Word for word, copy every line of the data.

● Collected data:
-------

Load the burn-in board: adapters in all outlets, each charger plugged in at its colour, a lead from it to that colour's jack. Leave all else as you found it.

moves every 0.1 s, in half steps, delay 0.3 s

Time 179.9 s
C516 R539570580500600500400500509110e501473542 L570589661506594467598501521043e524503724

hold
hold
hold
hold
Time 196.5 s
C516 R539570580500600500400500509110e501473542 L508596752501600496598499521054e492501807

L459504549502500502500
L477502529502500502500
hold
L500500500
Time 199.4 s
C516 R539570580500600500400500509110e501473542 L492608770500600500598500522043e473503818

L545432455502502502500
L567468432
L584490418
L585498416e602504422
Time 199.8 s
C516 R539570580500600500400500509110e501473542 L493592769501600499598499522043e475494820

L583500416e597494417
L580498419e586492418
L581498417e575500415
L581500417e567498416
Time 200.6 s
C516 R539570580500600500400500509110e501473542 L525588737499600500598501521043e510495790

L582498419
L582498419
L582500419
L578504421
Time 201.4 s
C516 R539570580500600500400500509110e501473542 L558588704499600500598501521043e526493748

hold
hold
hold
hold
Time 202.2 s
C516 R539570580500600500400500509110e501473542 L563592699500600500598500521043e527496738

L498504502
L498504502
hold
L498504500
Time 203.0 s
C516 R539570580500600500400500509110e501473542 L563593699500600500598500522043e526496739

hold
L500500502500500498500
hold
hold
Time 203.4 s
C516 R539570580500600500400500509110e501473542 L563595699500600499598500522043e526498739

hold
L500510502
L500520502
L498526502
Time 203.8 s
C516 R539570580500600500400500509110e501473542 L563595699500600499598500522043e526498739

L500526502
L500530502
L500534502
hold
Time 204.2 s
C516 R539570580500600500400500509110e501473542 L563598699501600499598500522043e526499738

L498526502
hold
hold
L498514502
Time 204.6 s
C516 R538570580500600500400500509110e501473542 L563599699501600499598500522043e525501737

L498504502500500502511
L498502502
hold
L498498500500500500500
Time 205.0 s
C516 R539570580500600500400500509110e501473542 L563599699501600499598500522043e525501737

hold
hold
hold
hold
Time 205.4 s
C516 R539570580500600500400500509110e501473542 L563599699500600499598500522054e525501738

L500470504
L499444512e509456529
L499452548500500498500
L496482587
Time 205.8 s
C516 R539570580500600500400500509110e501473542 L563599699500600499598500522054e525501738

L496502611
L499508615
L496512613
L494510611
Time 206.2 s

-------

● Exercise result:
Load the burn-in board: adapters in all outlets, each charger plugged in at its colour, a lead from it to that colour's jack. Leave all else as you found it.

moves every 0.1 s, in half steps, delay 0.3 s

Time 179.9 s
C516 R539570580500600500400500509110e501473542 L570589661506594467598501521043e524503724

hold
hold
hold
hold
Time 196.5 s
C516 R539570580500600500400500509110e501473542 L508596752501600496598499521054e492501807

L459504549502500502500
L477502529502500502500
hold
L500500500
Time 199.4 s
C516 R539570580500600500400500509110e501473542 L492608770500600500598500522043e473503818

L545432455502502502500
L567468432
L584490418
L585498416e602504422
Time 199.8 s
C516 R539570580500600500400500509110e501473542 L493592769501600499598499522043e475494820

L583500416e597494417
L580498419e586492418
L581498417e575500415
L581500417e567498416
Time 200.6 s
C516 R539570580500600500400500509110e501473542 L525588737499600500598501521043e510495790

L582498419
L582498419
L582500419
L578504421
Time 201.4 s
C516 R539570580500600500400500509110e501473542 L558588704499600500598501521043e526493748

hold
hold
hold
hold
Time 202.2 s
C516 R539570580500600500400500509110e501473542 L563592699500600500598500521043e527496738

L498504502
L498504502
hold
L498504500
Time 203.0 s
C516 R539570580500600500400500509110e501473542 L563593699500600500598500522043e526496739

hold
L500500502500500498500
hold
hold
Time 203.4 s
C516 R539570580500600500400500509110e501473542 L563595699500600499598500522043e526498739

hold
L500510502
L500520502
L498526502
Time 203.8 s
C516 R539570580500600500400500509110e501473542 L563595699500600499598500522043e526498739

L500526502
L500530502
L500534502
hold
Time 204.2 s
C516 R539570580500600500400500509110e501473542 L563598699501600499598500522043e526499738

L498526502
hold
hold
L498514502
Time 204.6 s
C516 R538570580500600500400500509110e501473542 L563599699501600499598500522043e525501737

L498504502500500502511
L498502502
hold
L498498500500500500500
Time 205.0 s
C516 R539570580500600500400500509110e501473542 L563599699501600499598500522043e525501737

hold
hold
hold
hold
Time 205.4 s
C516 R539570580500600500400500509110e501473542 L563599699500600499598500522054e525501738

L500470504
L499444512e509456529
L499452548500500498500
L496482587
Time 205.8 s
C516 R539570580500600500400500509110e501473542 L563599699500600499598500522054e525501738

L496502611
L499508615
L496512613
L494510611
Time 206.2 s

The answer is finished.